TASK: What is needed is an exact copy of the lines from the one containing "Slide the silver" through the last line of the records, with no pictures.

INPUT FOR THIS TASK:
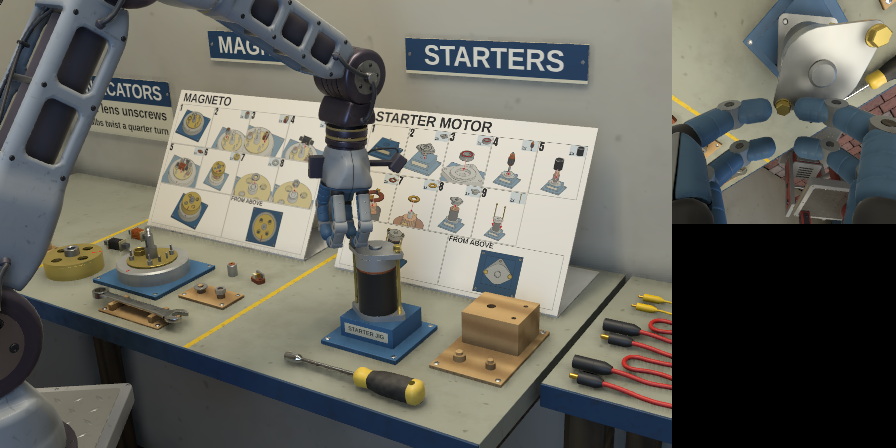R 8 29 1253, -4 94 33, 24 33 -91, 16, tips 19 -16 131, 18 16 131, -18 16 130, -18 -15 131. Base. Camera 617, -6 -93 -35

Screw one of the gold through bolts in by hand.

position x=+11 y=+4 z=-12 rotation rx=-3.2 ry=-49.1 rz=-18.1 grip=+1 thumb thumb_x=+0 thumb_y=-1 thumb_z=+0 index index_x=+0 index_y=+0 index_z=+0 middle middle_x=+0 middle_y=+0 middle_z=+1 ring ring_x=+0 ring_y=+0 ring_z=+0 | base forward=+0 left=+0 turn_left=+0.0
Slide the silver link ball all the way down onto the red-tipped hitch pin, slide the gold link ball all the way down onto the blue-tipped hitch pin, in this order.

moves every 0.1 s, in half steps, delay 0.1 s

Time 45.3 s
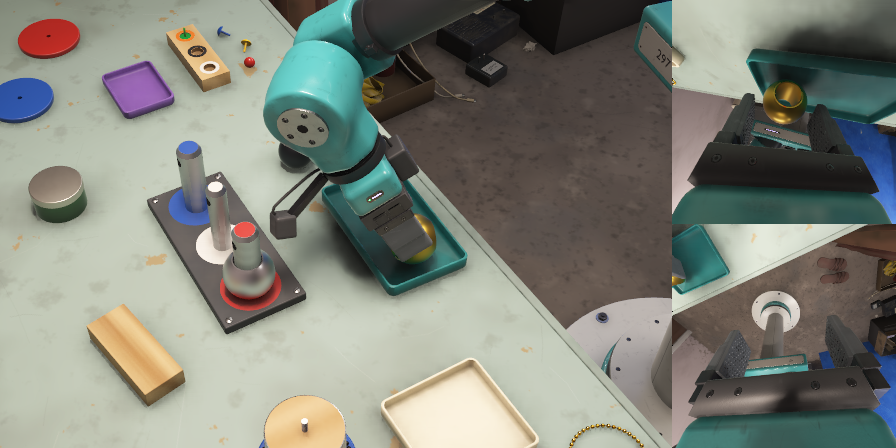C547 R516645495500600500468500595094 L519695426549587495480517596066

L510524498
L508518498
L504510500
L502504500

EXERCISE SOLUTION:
Slide the silver link ball all the way down onto the red-tipped hitch pin, slide the gold link ball all the way down onto the blue-tipped hitch pin, in this order.

moves every 0.1 s, in half steps, delay 0.1 s

Time 45.3 s
C547 R516645495500600500468500595094 L519695426549587495480517596066

L510524498
L508518498
L504510500
L502504500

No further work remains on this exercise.